According to the report, Kenya’s total exports grew by 10.4 percent to reach Ksh1.1 trillion. Horticultural products led the way at Ksh203.6 billion, followed by tea (Ksh189.1 billion), apparel and clothing (Ksh56.8 billion), coffee (Ksh38.4 billion), and animal and vegetable oils (Ksh30.3 billion).
On the import side, Kenya’s total imports rose by 3.6 percent to Ksh2.7 trillion. Petroleum products topped the list at Ksh552 billion, followed by industrial machinery (Ksh312.9 billion), animal and vegetable oils (Ksh139.2 billion), plastic articles (Ksh113.4 billion), and iron and steel (Ksh101 billion).
Most of Kenya’s imports originated from China, valued at Ksh576 billion, followed by the UAE at Ksh337 billion and India at Ksh263 billion.
The Motorist Association of Kenya has strongly opposed the proposed toll fees for the upcoming Nairobi-Mombasa Expressway, arguing that the charges—estimated at Ksh12 to Ksh13 per kilometre—are not economically viable for road users, Nairobi Leo reported. They criticized the imposition of such fees, calling it deceptive and immoral to let foreign entities profit from public infrastructure, potentially costing motorists up to Ksh5,000 per trip if no toll cap is implemented.

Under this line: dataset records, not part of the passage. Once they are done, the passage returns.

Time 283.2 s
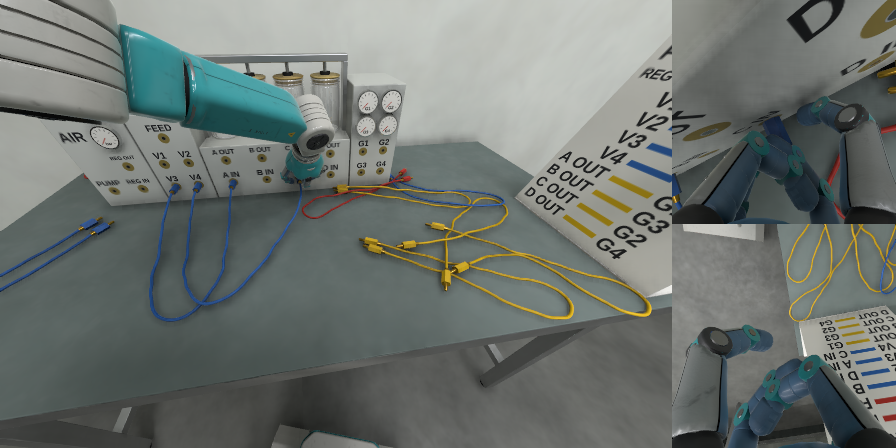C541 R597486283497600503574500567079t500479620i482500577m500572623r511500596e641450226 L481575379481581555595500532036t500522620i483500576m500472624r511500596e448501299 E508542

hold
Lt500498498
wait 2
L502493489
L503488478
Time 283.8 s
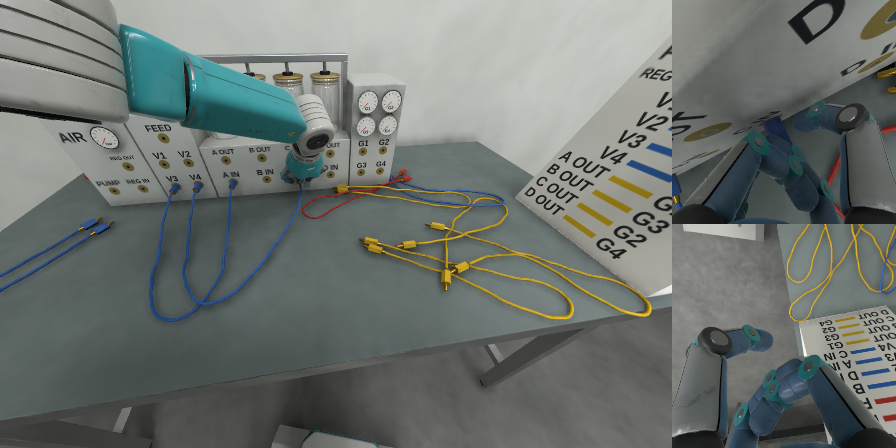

Everstrong Capital, the American firm behind the project, defended the toll pricing, stating it would be lower than the current Nairobi Expressway rates. They emphasized efforts to minimize costs by optimizing construction and capital expenses, which would, in turn, reduce toll charges. Construction of the expressway is scheduled to begin in 2026 under a Public-Private Partnership (PPP) model.

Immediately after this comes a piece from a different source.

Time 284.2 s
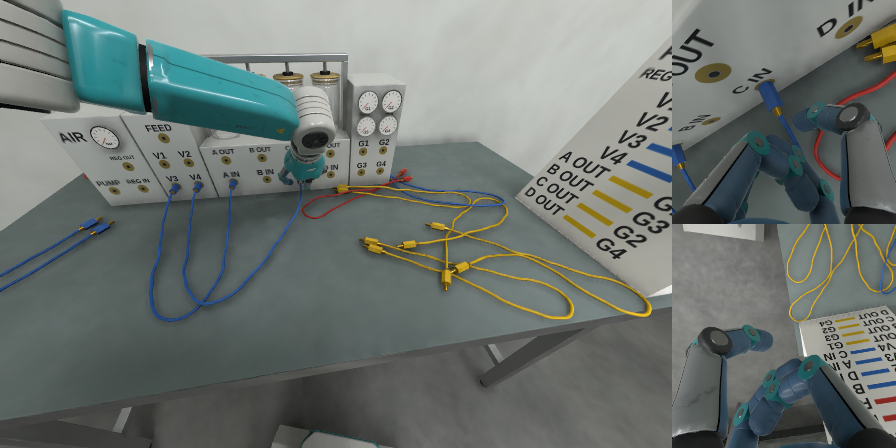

A report by Business Daily has indicated that the Kenya Revenue Authority (KRA) is pushing for increased scrutiny of the approximately 600 containers entering the country daily by procuring cameras for its border staff. This move highlights the growing mistrust surrounding the tax authority. KRA intends to purchase 350 verification devices for its customs officers at border points, allowing them to capture photos and videos while inspecting containers suspected of concealing goods.